Was Vladimir Lenin really quoted with "how to destroy the west"?

by coltonious

A quote I have just discovered:

"Corrupt the young. Get them away from religion. Encourage interest in sex. Make them superficial by focusing their attention on sports, sensual entertainments and other trivialities. Always preach true democracy, but seize power as fast and as ruthlessly as possible. Encourage government extravagance, destroy its credit. Produce fear with rising prices, inflation and general discontent. Encourage disorders and foster a lenient attitude towards disorders. By specious argument cause the break down of moral virtues: Honesty, sobriety, self restraint. Cause registration of fire arms to leave the population defenseless"

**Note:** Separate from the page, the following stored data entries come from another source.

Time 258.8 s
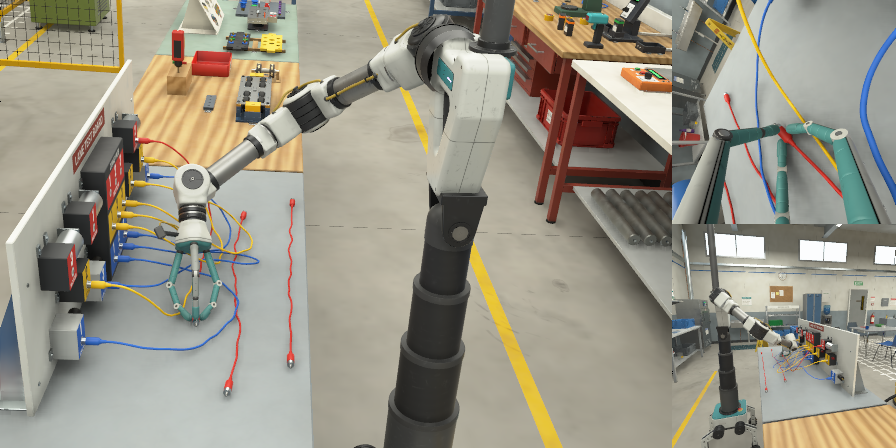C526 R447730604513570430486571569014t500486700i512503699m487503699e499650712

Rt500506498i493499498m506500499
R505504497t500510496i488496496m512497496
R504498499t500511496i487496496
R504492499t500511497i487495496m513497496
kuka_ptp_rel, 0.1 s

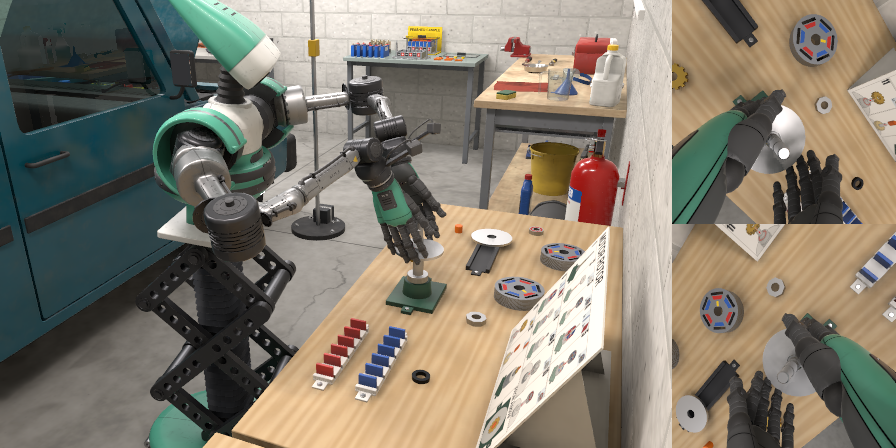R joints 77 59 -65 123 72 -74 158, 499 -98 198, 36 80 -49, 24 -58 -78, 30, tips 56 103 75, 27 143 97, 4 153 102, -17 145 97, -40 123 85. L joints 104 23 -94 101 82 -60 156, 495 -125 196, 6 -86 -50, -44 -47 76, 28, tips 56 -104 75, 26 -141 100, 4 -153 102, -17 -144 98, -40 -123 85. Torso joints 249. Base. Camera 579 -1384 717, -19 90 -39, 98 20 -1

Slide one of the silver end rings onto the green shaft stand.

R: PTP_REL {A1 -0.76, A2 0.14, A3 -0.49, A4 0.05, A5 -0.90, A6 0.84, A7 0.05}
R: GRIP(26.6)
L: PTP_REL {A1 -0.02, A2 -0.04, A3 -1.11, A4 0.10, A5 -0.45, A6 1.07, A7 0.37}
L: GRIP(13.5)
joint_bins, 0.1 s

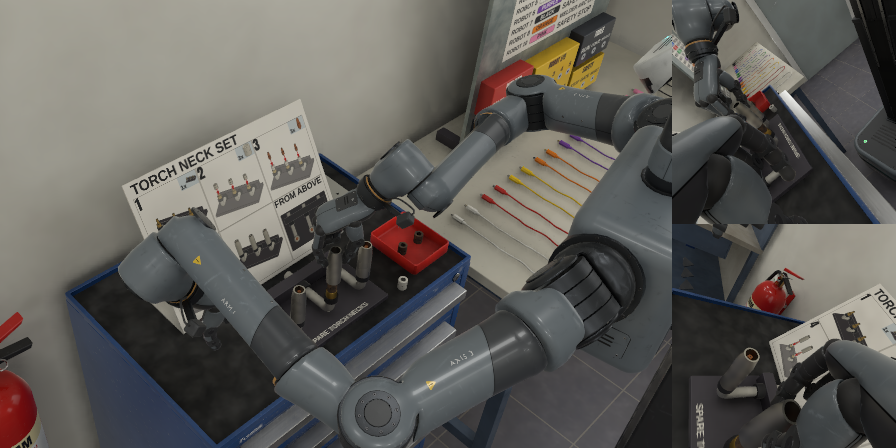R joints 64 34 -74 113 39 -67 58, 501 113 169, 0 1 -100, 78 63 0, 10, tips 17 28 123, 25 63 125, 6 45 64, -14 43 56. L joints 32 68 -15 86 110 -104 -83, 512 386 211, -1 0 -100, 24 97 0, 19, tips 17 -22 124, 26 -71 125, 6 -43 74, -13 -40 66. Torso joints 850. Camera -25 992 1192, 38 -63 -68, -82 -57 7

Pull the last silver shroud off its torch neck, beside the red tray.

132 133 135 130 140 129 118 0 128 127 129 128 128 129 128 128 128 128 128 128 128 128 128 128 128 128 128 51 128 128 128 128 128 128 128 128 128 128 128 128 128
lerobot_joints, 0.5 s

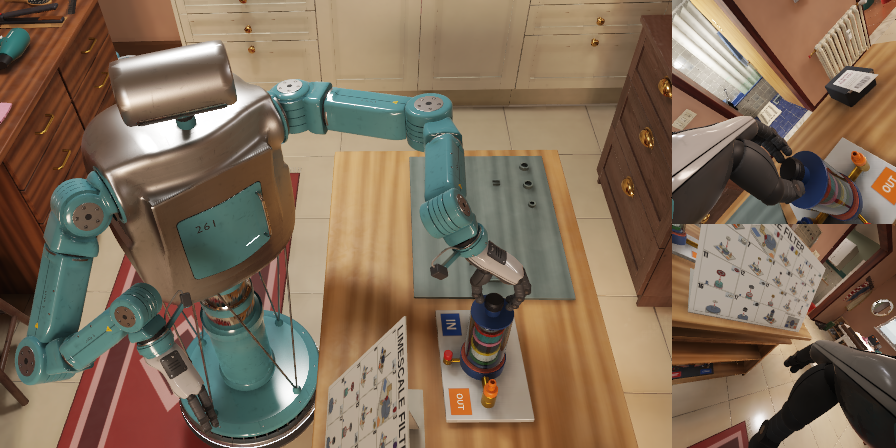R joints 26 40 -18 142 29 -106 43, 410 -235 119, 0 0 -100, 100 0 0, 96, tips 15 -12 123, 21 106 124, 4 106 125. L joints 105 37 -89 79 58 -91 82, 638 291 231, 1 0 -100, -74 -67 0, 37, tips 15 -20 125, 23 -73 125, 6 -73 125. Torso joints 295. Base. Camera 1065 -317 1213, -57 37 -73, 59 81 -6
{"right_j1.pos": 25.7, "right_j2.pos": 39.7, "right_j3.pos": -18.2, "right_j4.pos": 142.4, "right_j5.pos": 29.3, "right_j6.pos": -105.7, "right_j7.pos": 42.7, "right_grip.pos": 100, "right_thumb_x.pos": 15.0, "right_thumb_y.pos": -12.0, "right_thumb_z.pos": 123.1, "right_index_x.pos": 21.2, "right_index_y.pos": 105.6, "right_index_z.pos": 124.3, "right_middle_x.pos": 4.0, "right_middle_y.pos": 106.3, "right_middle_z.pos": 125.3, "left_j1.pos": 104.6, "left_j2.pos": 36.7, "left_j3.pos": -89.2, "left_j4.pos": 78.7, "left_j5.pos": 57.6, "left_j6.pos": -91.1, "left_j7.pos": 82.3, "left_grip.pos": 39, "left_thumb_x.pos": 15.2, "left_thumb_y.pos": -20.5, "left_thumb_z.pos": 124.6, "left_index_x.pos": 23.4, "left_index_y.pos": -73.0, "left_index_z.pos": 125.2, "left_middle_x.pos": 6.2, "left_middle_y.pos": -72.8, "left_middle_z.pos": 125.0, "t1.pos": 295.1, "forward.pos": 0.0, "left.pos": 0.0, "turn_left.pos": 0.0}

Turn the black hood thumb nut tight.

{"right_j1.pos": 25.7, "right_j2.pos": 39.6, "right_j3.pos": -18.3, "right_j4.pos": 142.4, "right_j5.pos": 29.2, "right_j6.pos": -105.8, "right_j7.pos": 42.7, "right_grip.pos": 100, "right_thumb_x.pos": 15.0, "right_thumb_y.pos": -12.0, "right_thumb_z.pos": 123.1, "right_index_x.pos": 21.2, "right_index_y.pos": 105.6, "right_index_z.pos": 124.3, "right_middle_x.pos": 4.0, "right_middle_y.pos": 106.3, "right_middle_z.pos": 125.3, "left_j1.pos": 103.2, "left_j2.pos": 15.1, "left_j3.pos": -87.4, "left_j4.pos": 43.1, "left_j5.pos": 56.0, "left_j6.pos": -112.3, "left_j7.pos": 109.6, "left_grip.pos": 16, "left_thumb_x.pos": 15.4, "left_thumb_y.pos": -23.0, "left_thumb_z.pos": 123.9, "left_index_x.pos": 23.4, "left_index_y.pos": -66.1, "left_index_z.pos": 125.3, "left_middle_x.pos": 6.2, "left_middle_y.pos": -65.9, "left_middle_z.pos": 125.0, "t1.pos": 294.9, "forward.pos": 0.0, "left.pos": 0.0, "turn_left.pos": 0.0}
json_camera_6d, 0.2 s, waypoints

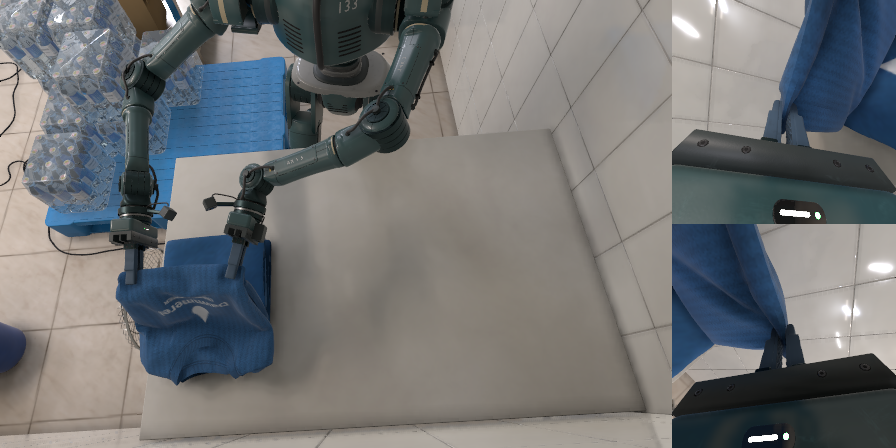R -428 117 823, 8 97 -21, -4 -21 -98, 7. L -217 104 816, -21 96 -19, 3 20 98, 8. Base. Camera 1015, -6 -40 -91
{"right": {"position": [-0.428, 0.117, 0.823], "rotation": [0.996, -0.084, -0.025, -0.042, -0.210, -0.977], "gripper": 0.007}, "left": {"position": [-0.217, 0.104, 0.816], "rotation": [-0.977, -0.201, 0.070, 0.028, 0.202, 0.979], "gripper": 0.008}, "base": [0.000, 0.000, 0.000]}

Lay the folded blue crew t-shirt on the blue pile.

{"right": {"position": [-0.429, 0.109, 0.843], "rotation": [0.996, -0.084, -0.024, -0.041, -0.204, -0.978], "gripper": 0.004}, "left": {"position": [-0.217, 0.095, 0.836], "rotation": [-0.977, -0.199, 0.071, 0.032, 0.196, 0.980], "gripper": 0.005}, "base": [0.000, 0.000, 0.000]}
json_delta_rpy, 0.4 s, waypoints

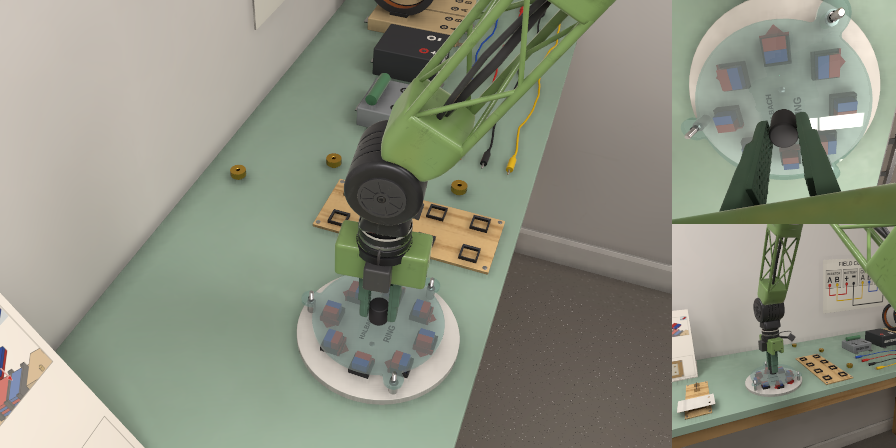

Is this something that was actually said, supposedly around 1912? This seems a little on the nose, and I seem to be unable to find a scholarly source confirming it. I'm not much of a history buff, though, so I'm not sure what sources are reliable and what aren't.

TheGoshDarnedBatman

While more can always be said, and it’s hard to prove a negative, there’s no evidence of this list published before 1946. It seems to have been published in the UK then made its way into American right wing circles like the John Birch Society in the 1960s. It’s a pretty common way of attacking enemies: make the qualities of the thing you oppose (modern liberal society) conflated with those of a group already unpopular (Soviets). But your instincts that is too on the nose seem right, there’s nothing evidence Lenin ever said this and it’s a popular late twentieth century chain message.